This is a service specifically targeted at the needs of busy non-executive directors. We aim to give you a “heads up” on the things that matter for NEDs in the week ahead – all in two minutes or less.  

In this Edition, we consider ASIC’s grant of temporary relief from certain disclosures in Product Disclosure Statements for litigation funding schemes, IOSCO’s vision for an International Sustainability Standards Board and a New South Wales Supreme Court case clarifying that COVID-19 will not result in frustration of a business purchase contract.  We also take a look at the impacts of the recently announced 2021-22 Federal Budget.
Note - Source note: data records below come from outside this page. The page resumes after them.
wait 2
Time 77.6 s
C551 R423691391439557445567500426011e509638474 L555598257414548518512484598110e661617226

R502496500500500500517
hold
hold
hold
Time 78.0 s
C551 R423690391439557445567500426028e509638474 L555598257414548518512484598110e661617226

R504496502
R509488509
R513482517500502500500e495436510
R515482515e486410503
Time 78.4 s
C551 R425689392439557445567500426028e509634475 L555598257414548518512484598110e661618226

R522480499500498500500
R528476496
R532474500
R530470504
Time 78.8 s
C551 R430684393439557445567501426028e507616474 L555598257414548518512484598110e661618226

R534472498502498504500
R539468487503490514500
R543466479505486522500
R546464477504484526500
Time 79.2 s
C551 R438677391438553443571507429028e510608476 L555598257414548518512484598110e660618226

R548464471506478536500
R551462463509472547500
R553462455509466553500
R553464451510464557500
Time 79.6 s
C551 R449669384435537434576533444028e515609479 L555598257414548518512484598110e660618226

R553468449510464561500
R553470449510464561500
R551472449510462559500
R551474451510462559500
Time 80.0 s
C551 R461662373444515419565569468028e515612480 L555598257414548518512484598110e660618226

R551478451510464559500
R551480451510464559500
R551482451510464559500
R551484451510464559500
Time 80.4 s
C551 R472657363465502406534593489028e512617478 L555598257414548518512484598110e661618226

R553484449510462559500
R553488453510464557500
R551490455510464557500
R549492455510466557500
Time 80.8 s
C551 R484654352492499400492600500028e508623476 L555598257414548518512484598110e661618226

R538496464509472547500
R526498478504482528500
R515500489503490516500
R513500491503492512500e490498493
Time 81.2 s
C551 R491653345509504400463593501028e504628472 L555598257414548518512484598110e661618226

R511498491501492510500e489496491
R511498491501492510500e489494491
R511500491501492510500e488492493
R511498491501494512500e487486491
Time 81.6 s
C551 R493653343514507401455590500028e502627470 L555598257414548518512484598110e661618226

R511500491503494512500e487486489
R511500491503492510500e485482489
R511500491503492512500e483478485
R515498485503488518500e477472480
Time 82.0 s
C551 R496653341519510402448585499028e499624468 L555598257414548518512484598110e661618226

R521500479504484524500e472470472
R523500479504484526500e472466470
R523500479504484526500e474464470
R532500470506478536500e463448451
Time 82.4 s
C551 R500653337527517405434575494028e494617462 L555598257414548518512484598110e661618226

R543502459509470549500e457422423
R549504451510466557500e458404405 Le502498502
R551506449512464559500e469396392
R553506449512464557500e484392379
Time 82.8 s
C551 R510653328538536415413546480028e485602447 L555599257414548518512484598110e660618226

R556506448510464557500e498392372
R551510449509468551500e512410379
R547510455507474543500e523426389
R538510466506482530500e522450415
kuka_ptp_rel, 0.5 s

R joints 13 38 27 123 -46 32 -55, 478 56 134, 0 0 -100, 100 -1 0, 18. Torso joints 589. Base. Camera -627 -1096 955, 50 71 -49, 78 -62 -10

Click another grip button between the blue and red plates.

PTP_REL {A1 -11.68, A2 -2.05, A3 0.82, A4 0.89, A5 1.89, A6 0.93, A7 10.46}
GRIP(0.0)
ASIC grants temporary relief from certain dollar disclosures for litigation funding schemes. Directors involved in class action litigation may be aware that from August 2020, litigation funding schemes generally need to hold an Australian financial services licence (AFSL) and now fall within the ambit of the managed investment scheme regime under the Corporations Act, which has given rise to some difficult issues around disclosure.  ASIC has followed a similar practice of courts by providing relief to responsible entities of registered litigation funding schemes from the requirement to disclose certain sensitive information in dollar terms in Product Disclosure Statements.  ASIC’s relief exempts dollar disclosure in relation to the funding budget, the legal costs budget, adverse costs insurance premiums and the scheme’s estimated funding, legal costs and claim proceeds.  The relief is only available where this financial information has been separately disclosed to all known members of the scheme.  This relief recognises the strategic sensitivity of public disclosure of this financial information in the context of litigation, noting it could provide a tactical advantage to opposing parties in class actions, meaning such disclosure may not be in the interests of scheme members.  The temporary relief will operate for a period of 12 months from 28 April 2021, and its future implementation will be subject to public consultation to be conducted later in the year.  See ASIC’s media release.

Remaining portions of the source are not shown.